Not all models are as good as they seem – new publication

2024.03.12.
Not all models are as good as they seem – new publication

Predictive distribution models can be used to predict the impact that climate change will have on the potential distribution of a species. To believe the model, you need to evaluate it and measure its goodness-of-fit using some metric. The most commonly used metrics (AUC, maxTSS) have been widely criticized in the literature - but they are still used by modelers as no better alternative exists. Imelda Somodi and Ákos Bede-Fazekas (assistant professor in our department) have now published a joint first-authored paper in the Q1-ranked scientific journal "Ecological Modelling" (IF = 3.1), which aims to remedy this unfortunate situation.

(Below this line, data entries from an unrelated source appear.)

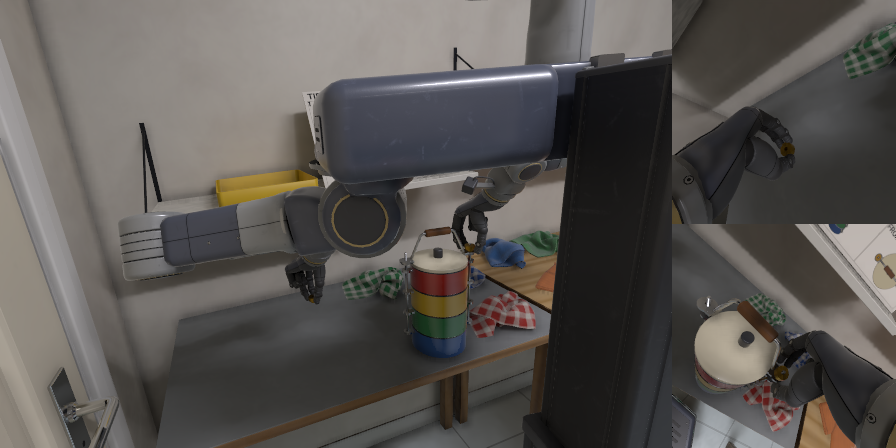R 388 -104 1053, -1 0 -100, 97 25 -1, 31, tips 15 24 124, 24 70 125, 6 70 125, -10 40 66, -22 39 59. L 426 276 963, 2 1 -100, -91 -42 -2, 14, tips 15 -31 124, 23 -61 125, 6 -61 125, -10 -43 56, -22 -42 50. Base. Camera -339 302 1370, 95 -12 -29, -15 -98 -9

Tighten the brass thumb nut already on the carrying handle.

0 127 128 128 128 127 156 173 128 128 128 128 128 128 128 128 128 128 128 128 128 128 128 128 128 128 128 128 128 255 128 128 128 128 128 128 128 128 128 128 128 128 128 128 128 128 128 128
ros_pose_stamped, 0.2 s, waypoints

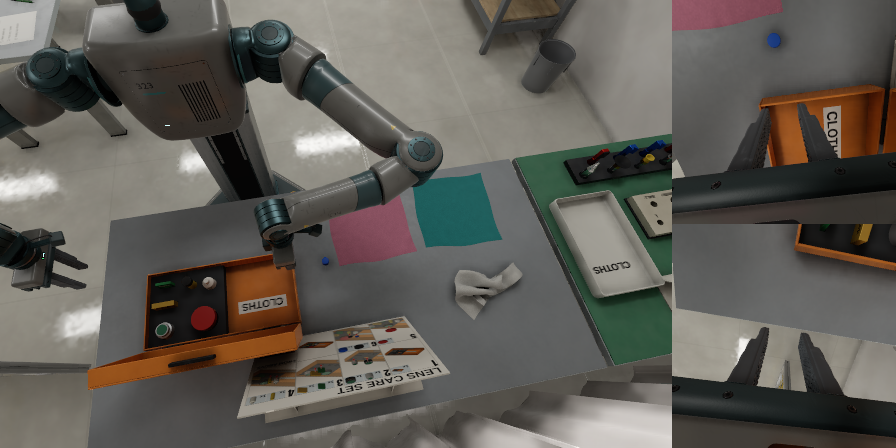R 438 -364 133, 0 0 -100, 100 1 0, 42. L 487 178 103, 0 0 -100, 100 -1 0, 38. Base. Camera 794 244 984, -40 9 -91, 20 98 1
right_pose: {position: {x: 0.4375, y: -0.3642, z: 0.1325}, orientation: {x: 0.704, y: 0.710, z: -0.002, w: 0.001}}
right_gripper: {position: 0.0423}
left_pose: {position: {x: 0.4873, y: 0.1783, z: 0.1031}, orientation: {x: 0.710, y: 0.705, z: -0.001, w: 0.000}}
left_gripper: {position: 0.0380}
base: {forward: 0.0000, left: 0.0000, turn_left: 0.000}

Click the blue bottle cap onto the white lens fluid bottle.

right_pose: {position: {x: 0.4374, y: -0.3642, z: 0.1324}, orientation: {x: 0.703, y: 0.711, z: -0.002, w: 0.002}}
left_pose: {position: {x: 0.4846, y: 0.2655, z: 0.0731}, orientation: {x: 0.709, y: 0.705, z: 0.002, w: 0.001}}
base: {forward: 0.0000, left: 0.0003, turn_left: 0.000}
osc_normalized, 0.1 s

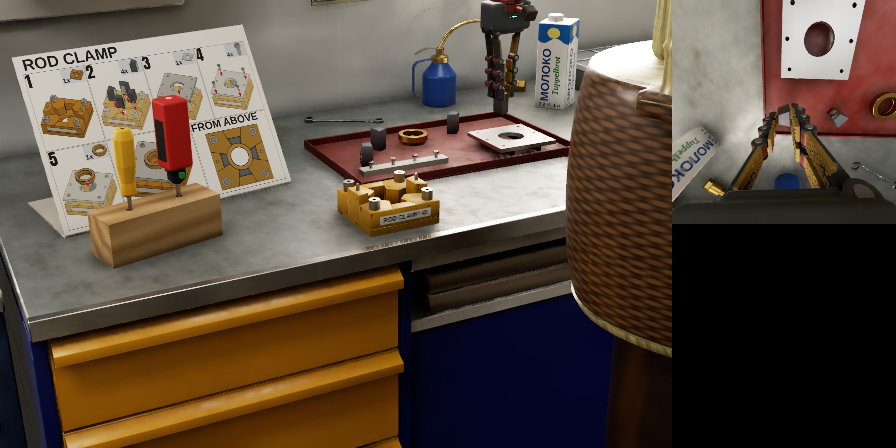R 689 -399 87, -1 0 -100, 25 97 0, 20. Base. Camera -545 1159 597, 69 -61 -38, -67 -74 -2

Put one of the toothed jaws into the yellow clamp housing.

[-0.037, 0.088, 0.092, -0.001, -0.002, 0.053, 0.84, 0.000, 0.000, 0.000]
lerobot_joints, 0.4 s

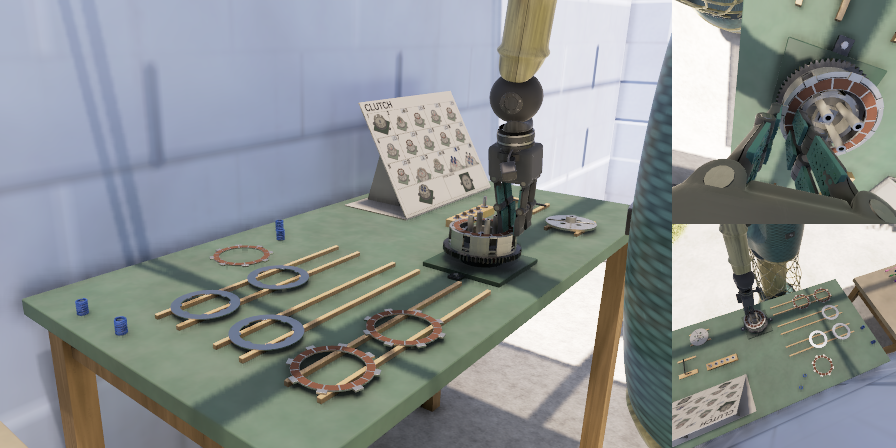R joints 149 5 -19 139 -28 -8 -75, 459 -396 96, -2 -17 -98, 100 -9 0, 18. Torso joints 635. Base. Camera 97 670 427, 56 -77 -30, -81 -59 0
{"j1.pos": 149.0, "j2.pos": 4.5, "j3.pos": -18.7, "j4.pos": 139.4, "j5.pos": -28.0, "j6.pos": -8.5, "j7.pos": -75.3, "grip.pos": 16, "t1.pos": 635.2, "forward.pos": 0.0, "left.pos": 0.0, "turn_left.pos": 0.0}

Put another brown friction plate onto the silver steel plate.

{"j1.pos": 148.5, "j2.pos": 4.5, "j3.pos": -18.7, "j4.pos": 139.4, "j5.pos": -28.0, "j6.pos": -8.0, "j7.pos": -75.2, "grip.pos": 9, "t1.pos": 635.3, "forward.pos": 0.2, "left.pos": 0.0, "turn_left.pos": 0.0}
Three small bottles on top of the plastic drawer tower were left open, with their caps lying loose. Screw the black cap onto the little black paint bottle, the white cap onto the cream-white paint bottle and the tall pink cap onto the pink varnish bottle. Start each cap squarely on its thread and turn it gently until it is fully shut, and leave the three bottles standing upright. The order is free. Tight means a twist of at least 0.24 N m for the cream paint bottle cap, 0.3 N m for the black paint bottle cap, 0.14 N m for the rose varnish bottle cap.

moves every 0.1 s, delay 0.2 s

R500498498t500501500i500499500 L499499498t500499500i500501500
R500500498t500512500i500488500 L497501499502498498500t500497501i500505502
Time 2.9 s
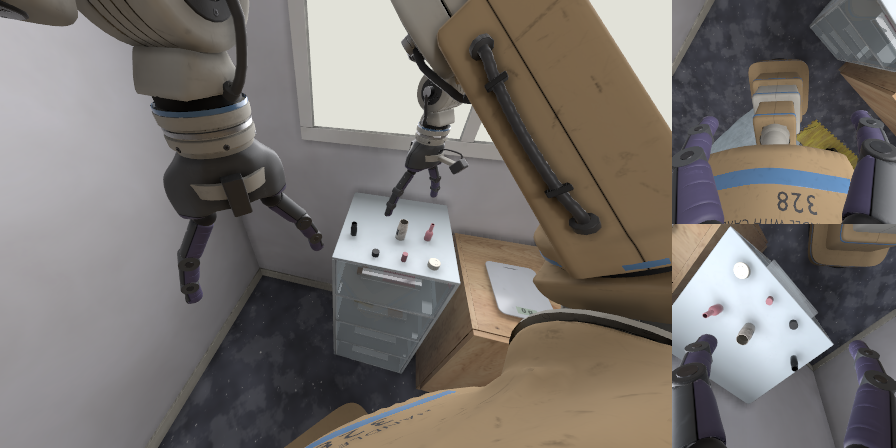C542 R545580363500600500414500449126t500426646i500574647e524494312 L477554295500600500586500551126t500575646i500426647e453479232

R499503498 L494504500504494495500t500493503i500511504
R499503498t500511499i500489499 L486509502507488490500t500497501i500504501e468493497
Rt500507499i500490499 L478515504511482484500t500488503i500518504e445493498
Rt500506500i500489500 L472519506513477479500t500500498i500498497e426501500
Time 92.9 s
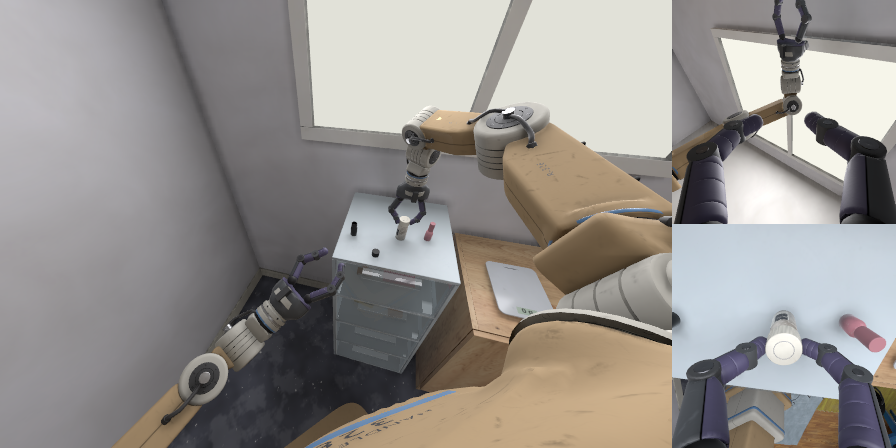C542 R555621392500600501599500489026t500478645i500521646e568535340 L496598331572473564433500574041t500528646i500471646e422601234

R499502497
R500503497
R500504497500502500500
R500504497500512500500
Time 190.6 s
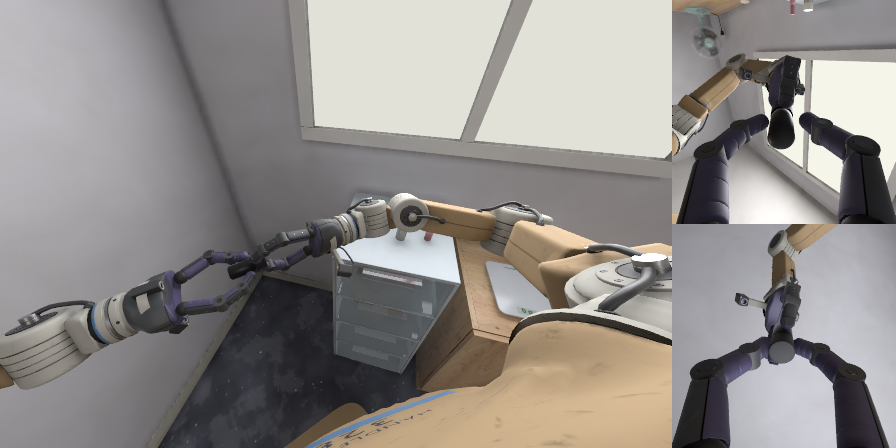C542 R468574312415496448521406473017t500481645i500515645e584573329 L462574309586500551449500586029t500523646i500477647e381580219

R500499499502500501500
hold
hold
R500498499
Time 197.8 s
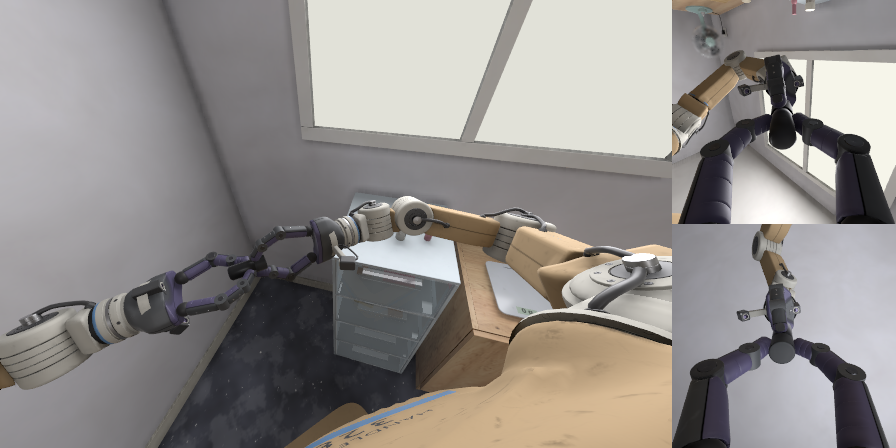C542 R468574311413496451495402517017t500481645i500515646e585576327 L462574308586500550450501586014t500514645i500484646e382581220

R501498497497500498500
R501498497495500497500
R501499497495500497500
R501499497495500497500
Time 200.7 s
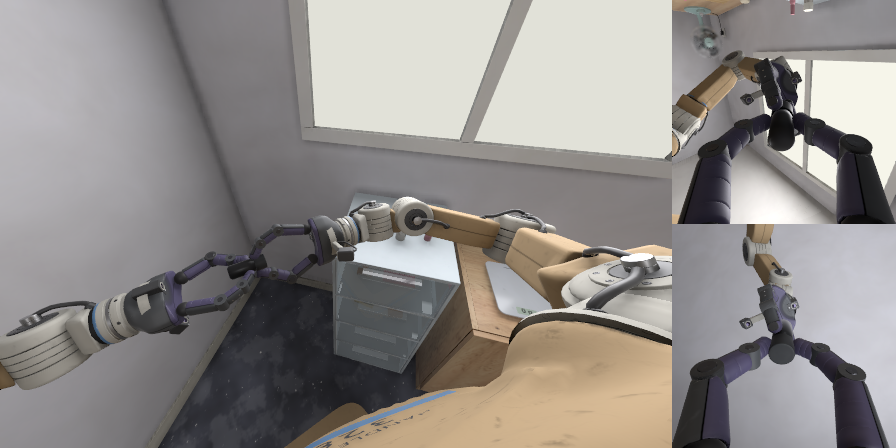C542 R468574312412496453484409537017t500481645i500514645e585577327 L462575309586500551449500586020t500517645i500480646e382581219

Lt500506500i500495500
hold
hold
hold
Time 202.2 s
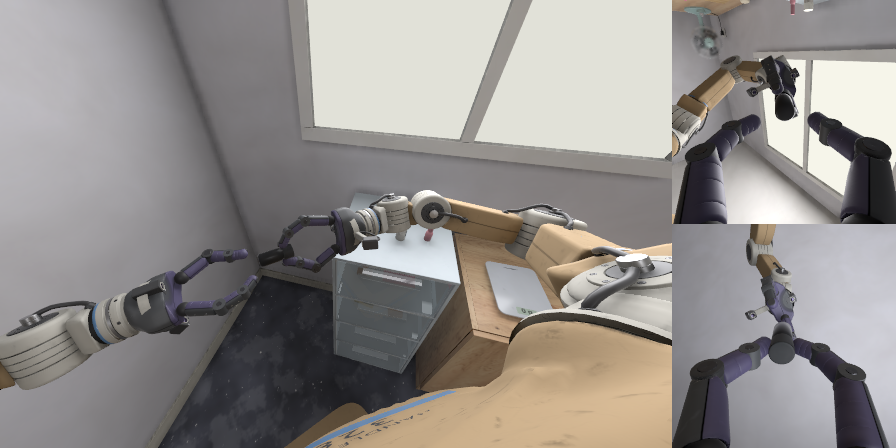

Researchers from the HUN-REN Centre for Ecological Research and the Department of Environment and Landscape Geography at ELTE have developed model goodness-of-fit metrics that they hope will replace those used so far. To facilitate this, an R package has been developed to accompany the publication. The new metrics do not classify model predictions into the usual two categories (false vs. true), but introduce a third, intermediate category reflecting uncertain predictions. This allows the new model evaluation metrics to paint a more nuanced picture of model reliability. The researchers not only presented the new metrics, but also tested them on both real data (natural vegetation types in Hungary) and virtual species, comparing them with traditional metrics. The results are convincing: the new metrics were able to reveal features of the models that the traditional metrics could not.